Regarding the evaluations used by the selected studies, standardised assessments were the most frequently used instruments, with the Barthel Index the most widely used evaluation followed by the modified Rankin Scale. According to the interventions, the caregiver was involved in most of them. It is important to mention that all the studies included prioritized, individualised objectives for the patient, which made each treatment unique and therefore difficult to compare due to their heterogeneity. The study by Taule et al. carried out in Norway, did not find the expected significant differences in terms of improvements in patients’ functional abilities and they discussed the possibility that this was due to the national guidelines’ high-quality rehabilitation requirements [47]. Another study referred to the possibility that spontaneous recovery combined with generally high baseline scores that implied a ceiling effect, could have affected the results [42].

An important fact to highlight is that most studies focused on specific populations, with the majority being carried out in northern Europe [42,44,45,46,47] and China [48,49,50,51,52,53]. Therefore, conducting studies in other geographical settings would be of interest to validate this type of intervention in different contexts and check whether its effectiveness can thus be separated from the particulars of the environment. It is also worth mentioning the limited evidence published in the period before and during the COVID-19 pandemic.

Although the scientific evidence published on this topic has increased in recent years, further studies are necessary to confirm the benefits of the associations between different treatments to improvements in the patient’s functional ability. The results have shown that home rehabilitation programs can improve the patient’s autonomy, however, these studies included other figures besides the occupational therapist, who can be an important factor in the improvement of the patient, such as physiotherapists, nurses, neurologists, and counsellors [44,45,47,49,51]. Therefore, it is not possible to draw reliable conclusions, but it is a reminder of the need for further research, which must be conducted to identify the best practices for OT discharge planning and evaluate their efficiency and cost-effectiveness.

5. Conclusions

Overall, the literature addressing interventions within the scope of OT practices for people going home from hospital post-stroke is limited as we found when carrying out this systematic search, thus demonstrating a clear need to obtain more evidence.

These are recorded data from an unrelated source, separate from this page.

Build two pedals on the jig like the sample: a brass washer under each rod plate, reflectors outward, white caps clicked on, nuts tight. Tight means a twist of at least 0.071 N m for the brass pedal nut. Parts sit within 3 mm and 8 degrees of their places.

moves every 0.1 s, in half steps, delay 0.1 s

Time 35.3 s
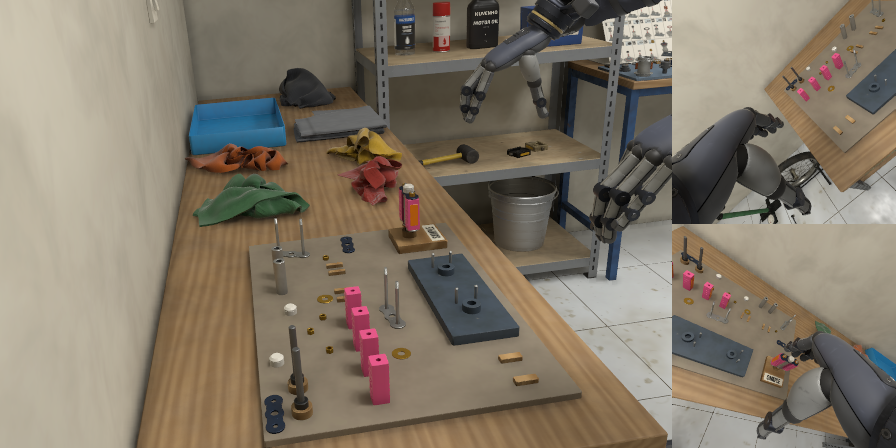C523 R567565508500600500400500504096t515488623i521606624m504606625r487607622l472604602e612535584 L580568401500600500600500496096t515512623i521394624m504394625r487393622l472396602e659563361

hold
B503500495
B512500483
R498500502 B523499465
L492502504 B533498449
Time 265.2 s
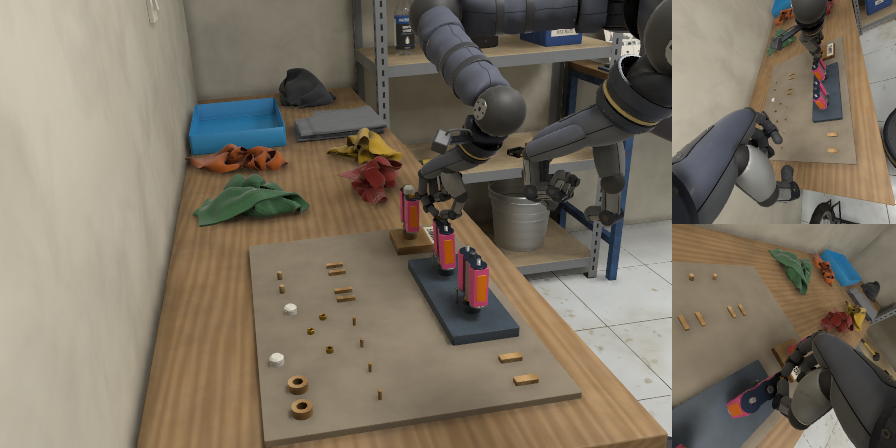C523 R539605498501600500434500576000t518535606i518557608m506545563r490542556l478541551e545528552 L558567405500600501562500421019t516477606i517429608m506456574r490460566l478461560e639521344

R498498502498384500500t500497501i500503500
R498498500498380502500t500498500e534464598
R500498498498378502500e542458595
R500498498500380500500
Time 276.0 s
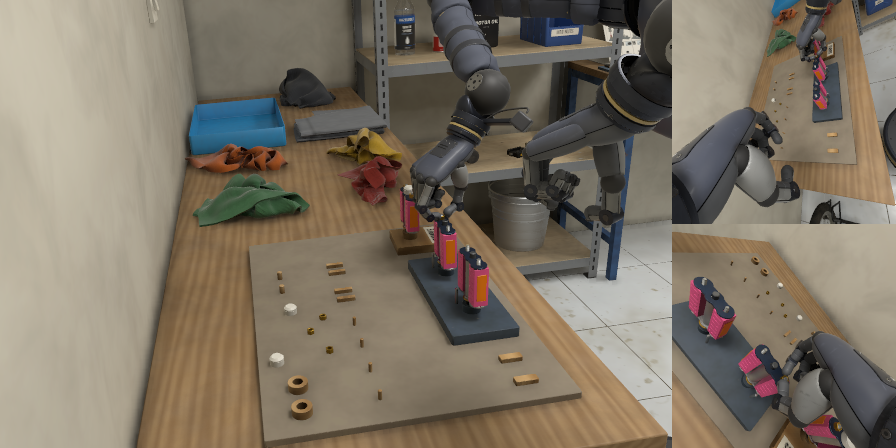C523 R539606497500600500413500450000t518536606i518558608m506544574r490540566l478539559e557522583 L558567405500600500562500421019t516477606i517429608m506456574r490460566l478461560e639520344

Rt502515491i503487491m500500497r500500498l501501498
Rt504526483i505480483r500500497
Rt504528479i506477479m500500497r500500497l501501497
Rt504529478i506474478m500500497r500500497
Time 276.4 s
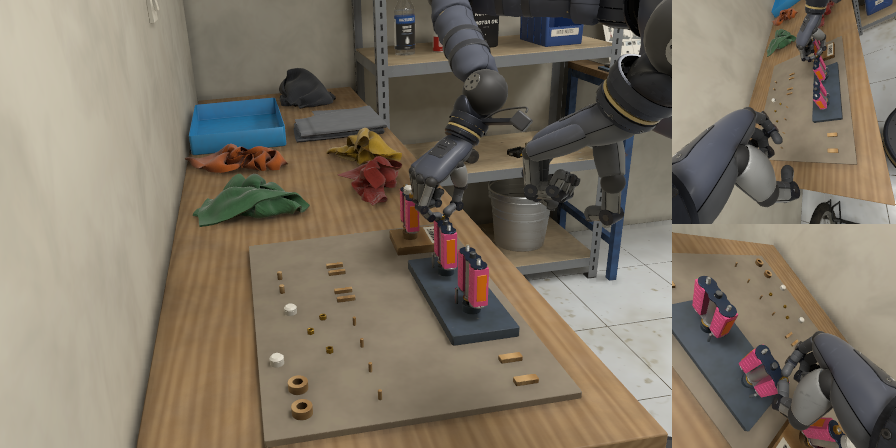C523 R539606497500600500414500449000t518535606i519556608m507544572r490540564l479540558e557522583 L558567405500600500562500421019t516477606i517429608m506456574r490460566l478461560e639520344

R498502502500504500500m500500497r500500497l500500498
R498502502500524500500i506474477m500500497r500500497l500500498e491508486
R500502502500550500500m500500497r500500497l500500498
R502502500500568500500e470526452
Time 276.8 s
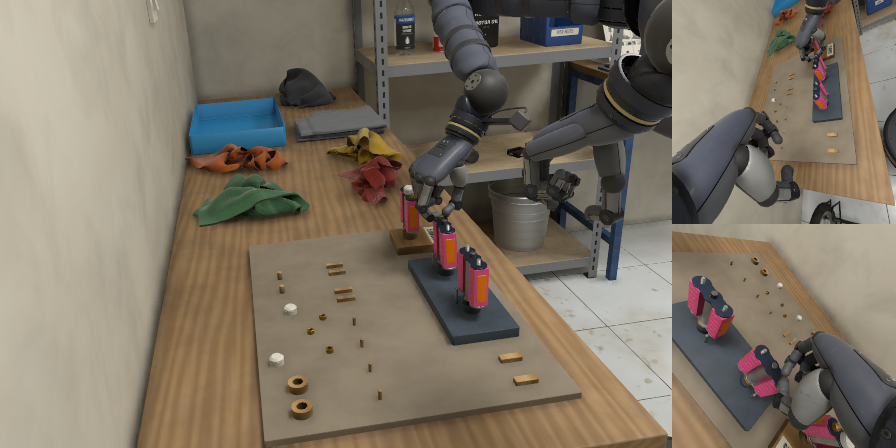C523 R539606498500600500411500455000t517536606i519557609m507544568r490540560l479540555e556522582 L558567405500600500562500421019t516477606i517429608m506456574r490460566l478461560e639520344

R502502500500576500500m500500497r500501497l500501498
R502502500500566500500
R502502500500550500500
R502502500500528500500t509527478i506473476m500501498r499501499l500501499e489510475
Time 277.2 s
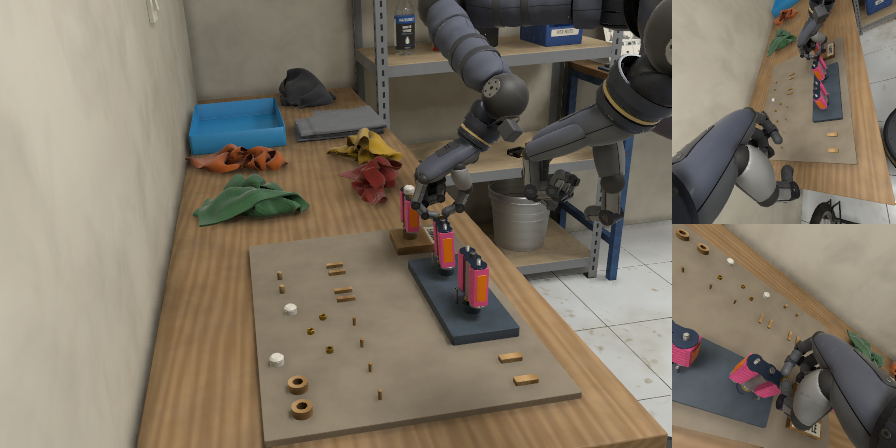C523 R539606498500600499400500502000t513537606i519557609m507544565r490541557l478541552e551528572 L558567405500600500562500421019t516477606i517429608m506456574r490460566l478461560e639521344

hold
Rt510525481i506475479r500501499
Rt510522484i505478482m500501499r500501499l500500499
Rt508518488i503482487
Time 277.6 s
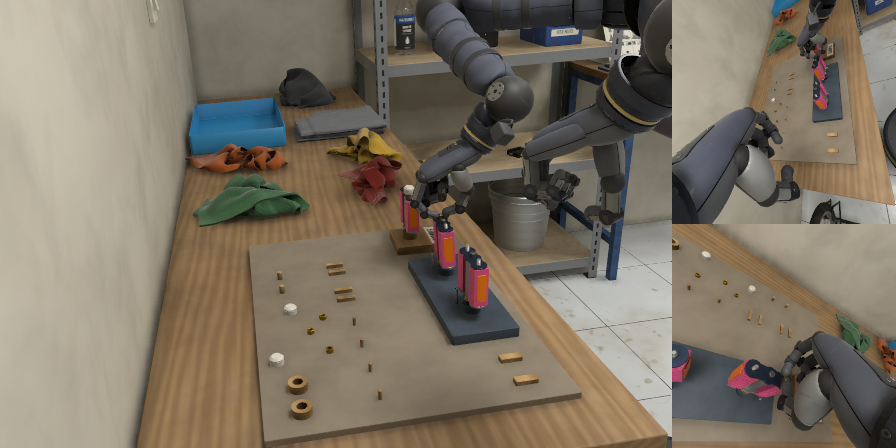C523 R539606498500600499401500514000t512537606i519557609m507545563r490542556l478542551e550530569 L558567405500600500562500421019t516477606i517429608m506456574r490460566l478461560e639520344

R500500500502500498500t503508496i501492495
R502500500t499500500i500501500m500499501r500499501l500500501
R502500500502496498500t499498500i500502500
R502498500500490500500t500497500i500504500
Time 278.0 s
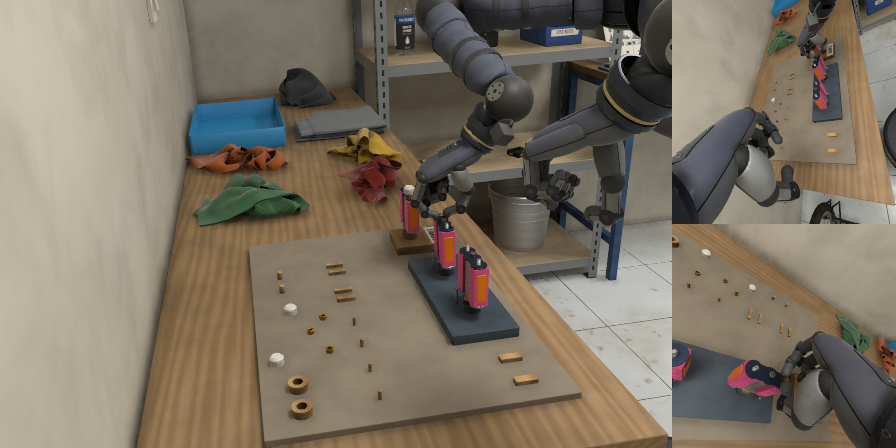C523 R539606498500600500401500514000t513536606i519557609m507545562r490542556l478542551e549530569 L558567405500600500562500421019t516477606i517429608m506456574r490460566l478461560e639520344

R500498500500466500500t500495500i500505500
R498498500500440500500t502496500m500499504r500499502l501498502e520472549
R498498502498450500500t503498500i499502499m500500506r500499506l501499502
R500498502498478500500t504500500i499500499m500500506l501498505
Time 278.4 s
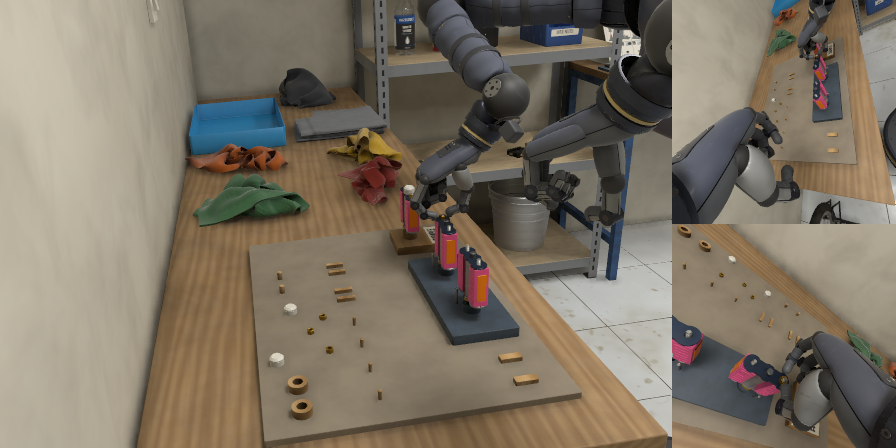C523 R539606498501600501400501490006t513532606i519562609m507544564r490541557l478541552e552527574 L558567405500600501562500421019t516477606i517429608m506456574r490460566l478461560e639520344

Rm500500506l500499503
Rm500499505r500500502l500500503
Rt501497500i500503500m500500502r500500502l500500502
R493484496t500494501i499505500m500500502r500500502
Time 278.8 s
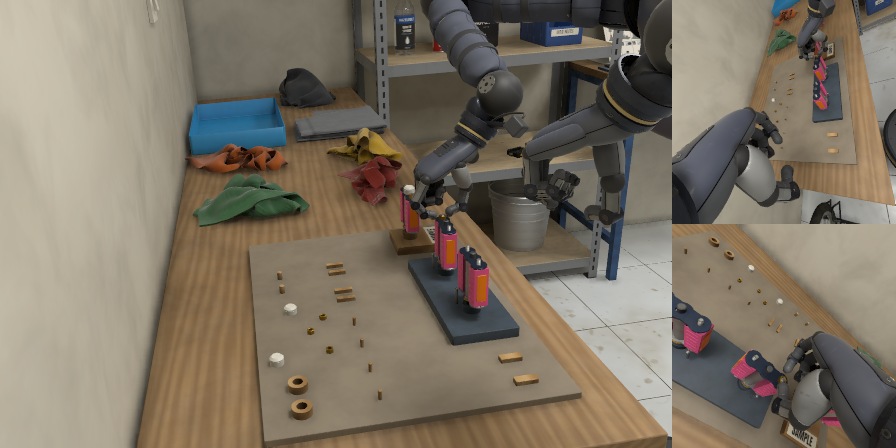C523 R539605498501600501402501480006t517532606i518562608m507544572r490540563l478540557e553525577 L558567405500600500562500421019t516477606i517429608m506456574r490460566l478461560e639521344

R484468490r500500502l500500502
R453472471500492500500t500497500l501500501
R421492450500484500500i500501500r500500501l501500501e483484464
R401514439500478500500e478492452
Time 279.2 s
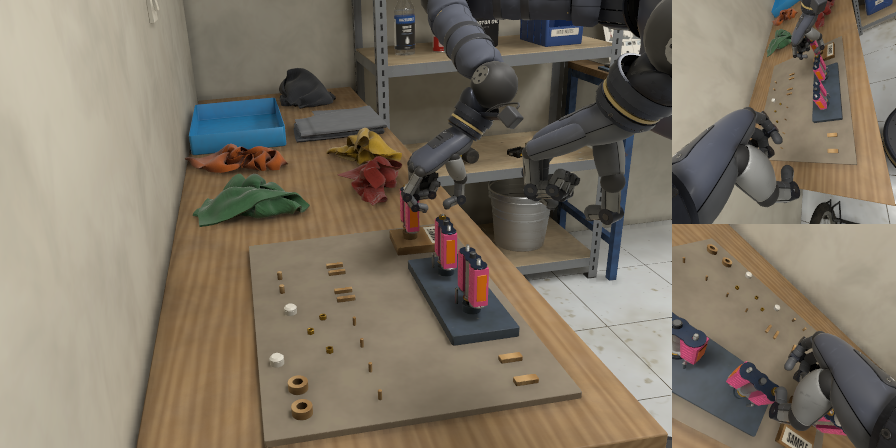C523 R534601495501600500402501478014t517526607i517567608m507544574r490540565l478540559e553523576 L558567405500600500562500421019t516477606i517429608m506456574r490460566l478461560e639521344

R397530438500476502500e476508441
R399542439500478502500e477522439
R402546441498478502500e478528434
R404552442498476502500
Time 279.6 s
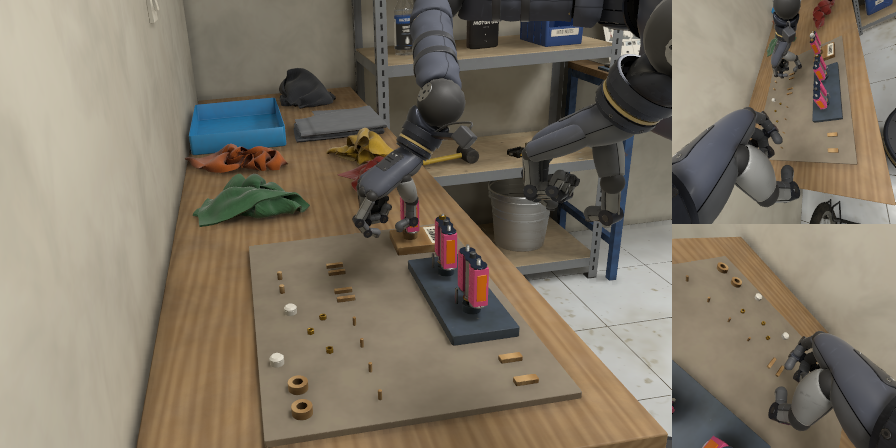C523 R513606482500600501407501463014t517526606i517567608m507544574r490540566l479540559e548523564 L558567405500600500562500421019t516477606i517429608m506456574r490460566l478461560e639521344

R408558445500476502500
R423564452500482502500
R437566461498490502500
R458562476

Although most of the studies concluded that early interventions carried out in the process of hospital discharges were effective in terms of patients’ functional recoveries, as well as led to improvements in self-efficacy and a reduction in fatigue in caregivers, the heterogeneity of the interventions and the variety of measurements and timelines precludes us from drawing specific conclusions. Stroke discharges and rehabilitation plans are carried out in a multidisciplinary manner, making it difficult to evaluate the extent to which OT contributed to the functional recovery of patients, especially when the studies included were undertaken with combined interventions. In the accepted literature, stroke patients were not only treated with OT before discharge, therefore the evidence cannot support the effect of OT intervention on functional recovery before discharge. It is necessary to carry out further research to evaluate early OT intervention in the process of hospital discharge and study its influence on the person with stroke and its cost-effectiveness.

In conclusion, more studies are needed to prove the efficacy of occupational therapy interventions in post-stroke patients, as well as their impact on the health system.